While Joe Biden is right to reject many aspects of Donald Trump’s toxic presidency, he should avoid throwing out the baby with the bathwater. Only by recognizing the weaknesses of liberal diplomatic norms can the Biden administration advance the innovative, effective diplomacy the world so desperately needs.

TEL AVIV – On December 11, then-President Donald Trump proclaimed that the United States would recognize Morocco’s sovereignty over the disputed Western Sahara, an apparent reward for the country’s decision to establish diplomatic relations with Israel. The move was swiftly condemned as a blatant violation of diplomatic norms. But, with his facile approach to protracted conflicts, Trump inadvertently made an important point: the emperor – the prevailing diplomatic approach – has no clothes.

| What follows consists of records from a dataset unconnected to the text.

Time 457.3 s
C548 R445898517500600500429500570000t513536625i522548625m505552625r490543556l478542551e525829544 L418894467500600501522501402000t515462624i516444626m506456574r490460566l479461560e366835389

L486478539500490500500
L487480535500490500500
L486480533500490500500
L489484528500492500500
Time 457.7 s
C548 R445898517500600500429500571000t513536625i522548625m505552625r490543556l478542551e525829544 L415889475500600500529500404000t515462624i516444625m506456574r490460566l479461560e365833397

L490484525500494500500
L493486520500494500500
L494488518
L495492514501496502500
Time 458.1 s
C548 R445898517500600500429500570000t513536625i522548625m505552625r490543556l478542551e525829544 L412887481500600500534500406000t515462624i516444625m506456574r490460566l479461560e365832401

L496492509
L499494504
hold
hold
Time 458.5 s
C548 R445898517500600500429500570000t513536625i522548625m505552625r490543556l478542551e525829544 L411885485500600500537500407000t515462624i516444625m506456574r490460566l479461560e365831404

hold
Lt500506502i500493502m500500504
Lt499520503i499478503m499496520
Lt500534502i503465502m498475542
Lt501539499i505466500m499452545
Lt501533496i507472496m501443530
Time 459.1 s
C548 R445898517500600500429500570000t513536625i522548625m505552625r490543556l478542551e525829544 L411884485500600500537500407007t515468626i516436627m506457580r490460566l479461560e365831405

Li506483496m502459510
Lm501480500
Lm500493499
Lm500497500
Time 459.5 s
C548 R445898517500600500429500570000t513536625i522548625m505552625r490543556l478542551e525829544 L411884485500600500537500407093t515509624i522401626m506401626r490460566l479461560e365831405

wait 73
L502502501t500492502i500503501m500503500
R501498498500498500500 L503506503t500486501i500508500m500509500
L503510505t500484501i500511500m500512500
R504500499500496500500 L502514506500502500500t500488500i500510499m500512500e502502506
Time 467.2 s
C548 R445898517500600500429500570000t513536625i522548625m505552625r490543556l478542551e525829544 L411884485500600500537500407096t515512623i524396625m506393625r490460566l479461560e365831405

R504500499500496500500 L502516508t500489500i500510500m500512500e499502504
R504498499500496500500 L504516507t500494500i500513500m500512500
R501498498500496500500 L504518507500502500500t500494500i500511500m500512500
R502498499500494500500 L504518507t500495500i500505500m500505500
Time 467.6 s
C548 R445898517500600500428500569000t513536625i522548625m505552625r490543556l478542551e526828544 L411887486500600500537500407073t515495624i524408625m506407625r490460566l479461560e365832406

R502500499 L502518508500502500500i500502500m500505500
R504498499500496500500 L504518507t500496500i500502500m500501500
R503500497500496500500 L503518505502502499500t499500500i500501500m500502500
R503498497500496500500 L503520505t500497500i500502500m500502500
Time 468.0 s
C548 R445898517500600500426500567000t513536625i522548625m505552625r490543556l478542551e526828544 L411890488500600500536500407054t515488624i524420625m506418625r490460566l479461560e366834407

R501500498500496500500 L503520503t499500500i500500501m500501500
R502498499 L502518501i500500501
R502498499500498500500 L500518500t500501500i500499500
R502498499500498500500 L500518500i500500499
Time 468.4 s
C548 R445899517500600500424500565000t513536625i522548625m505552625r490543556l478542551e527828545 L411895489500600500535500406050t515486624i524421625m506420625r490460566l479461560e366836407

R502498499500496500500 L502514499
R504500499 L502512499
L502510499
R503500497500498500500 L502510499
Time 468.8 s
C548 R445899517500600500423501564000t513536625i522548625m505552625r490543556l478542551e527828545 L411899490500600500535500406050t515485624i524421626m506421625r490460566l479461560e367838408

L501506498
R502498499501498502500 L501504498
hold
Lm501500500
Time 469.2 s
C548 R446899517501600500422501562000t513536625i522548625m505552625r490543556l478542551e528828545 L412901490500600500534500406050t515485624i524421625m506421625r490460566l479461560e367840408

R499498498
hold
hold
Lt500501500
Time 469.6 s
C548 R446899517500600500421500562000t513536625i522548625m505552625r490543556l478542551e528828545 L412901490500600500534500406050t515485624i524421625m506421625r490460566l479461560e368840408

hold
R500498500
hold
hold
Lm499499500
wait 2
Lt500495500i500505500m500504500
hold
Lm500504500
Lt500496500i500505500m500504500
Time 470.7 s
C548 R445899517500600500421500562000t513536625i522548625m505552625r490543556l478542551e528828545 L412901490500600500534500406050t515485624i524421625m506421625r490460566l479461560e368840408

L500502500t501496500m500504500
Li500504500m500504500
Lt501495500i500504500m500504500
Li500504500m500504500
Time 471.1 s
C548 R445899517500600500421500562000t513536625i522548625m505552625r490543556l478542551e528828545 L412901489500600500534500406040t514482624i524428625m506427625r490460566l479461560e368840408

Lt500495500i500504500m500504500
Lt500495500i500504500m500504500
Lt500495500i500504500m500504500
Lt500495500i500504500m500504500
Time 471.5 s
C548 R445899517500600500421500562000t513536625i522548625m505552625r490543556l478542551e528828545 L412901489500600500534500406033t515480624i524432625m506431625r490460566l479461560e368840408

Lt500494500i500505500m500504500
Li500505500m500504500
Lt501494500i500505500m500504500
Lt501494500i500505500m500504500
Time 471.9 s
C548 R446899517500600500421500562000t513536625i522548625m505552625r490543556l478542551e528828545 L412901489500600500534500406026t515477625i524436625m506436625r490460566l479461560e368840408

To be sure, Trump has himself stood naked on the world stage, as when he claimed to have reached a breakthrough with North Korea or touted his administration’s implausible Middle East “peace proposal.” But none of his predecessors – in the US or elsewhere – resolved these conflicts either, despite adhering to revered diplomatic norms.

Those norms are inextricably linked to the liberal world order that emerged after World War II. The “responsibility to protect” (R2P) doctrine – the world’s commitment, adopted unanimously by the United Nations General Assembly in 2005, to protect populations from genocide, war crimes, ethnic cleansing, and crimes against humanity – exemplifies this liberal diplomacy.